Он берет ее за руку. Она резко отстраняется.
— Фабия, ты мне не доверяешь?.. Я думаю, на этот раз драмы не будет…
Она смотрит на него отчужденно и произносит спокойным голосом, тщательно выговаривая слова:
— Я тебе сказала… Впрочем, нет, я этого пока еще не говорила… Я привыкла. К его квартире, к порядку. К тому, что каждая вещь на своем месте… Я теперь даже хожу в церковь, представляешь? Он так хочет. В конце концов привыкаешь… ко всему. И он тоже… Я думаю, это идет от одиночества. Ну, а остальное ты знаешь.
— Я тоже не знаю, к чему иду. Я слишком занят, чтобы думать об этом. Занят тем, что зарабатываю деньги и трачу их. Я часто говорю себе, что когда-нибудь потом…
— «Потом» не бывает… — говорит она. — Однажды наступает такой момент, когда ничего уже не происходит, ничего… Ты не находишь, что люди в конце концов начинают походить друг на друга? Они играют словами, как безделушками. Это трогает, это приятно… И однако, все эти слова… Рано или поздно все начинают говорить одинаково… все…
В зале тяжелая духота. Лампа бросает на лицо Матье лиловатые блики.
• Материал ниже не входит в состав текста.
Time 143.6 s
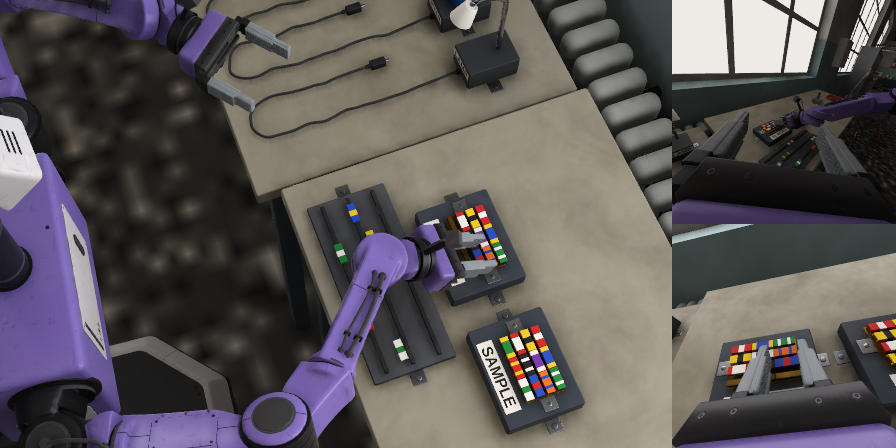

Фабия смотрит на него, словно потрясенная тем, что видит.
— Личность человека стирается…
Она наклоняет голову.
— Все гораздо проще, чем ты думаешь… Я просто привыкла… И знаешь, — она снова пристально всматривается в его лицо, — больше ничему уже не верю… Мне кажется, что вокруг меня не люди, а сверхсовершенные машины… Забудут однажды их включить… и наступит смерть.
Он принужденно смеется.
— Ну что? Еще немного виски?
Она смеется тоже.
— Да, да, я выпью еще.
— Вы давно вместе?
— Да…
Она трет глаза.
— Пожалуй, пора возвращаться домой.
— Но ведь я еще здесь!
— Ну что ты сердишься? — говорит она. — Мне и в самом деле давно пора домой.
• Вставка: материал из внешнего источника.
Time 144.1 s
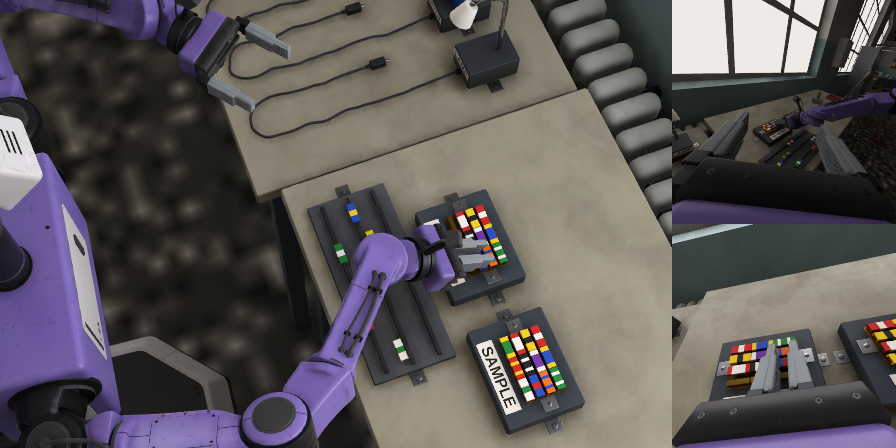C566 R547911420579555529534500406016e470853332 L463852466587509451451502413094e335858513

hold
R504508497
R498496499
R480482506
Но сама по-прежнему не делает ни малейшего движения.
— К тому же, — говорит она, зажав руками уши, — я больше не могу слышать этот кларнет.
— Да, верно…
— Ну идем же!
Фабия почти кричит. Люди оборачиваются в ее сторону и шепчут: «Тсс!» Матье достает бумажник, вынимает оттуда маленькую фотографию и протягивает ей.
— Посмотри.
— О! — говорит она. — Он похож на моего сына. И на тебя. Как странно…
Она внимательно рассматривает фотографию.
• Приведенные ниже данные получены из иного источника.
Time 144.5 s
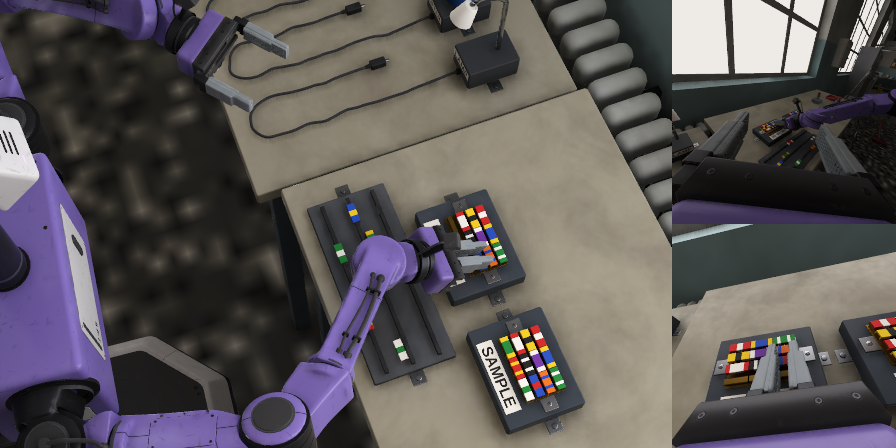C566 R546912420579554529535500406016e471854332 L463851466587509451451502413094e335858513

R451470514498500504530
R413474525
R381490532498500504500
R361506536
— Если хочешь, я подарю ее тебе.
— Да… да…
Она кладет фотографию в карман.
— А у меня нет с собой никаких фото, все у меня не так, как у людей… Знаешь, иной раз я о них совсем забываю — и об одном и о другом. Забываю совершенно. Забываю иногда, что я замужем… что у меня есть сын. Я плохая жена и, наверно, плохая мать.
Кларнетист кончил играть, но аплодисменты раздались не сразу. В лучах прожектора его черное лицо кажется очень усталым, а в глазах — бесконечная доброта.
— Я иногда спрашиваю себя: неужели этот ребенок, который всегда всем доволен, родился у меня…
Снова появляется певец в сопровождении мальчиков в круглых очках и объявляет песню битлов: «Love to you»[33].
Матье развязывает галстук и расстегивает воротничок рубашки. Негр, выждав минуту, начинает едва заметно раскачиваться, освещенный лучами прожекторов.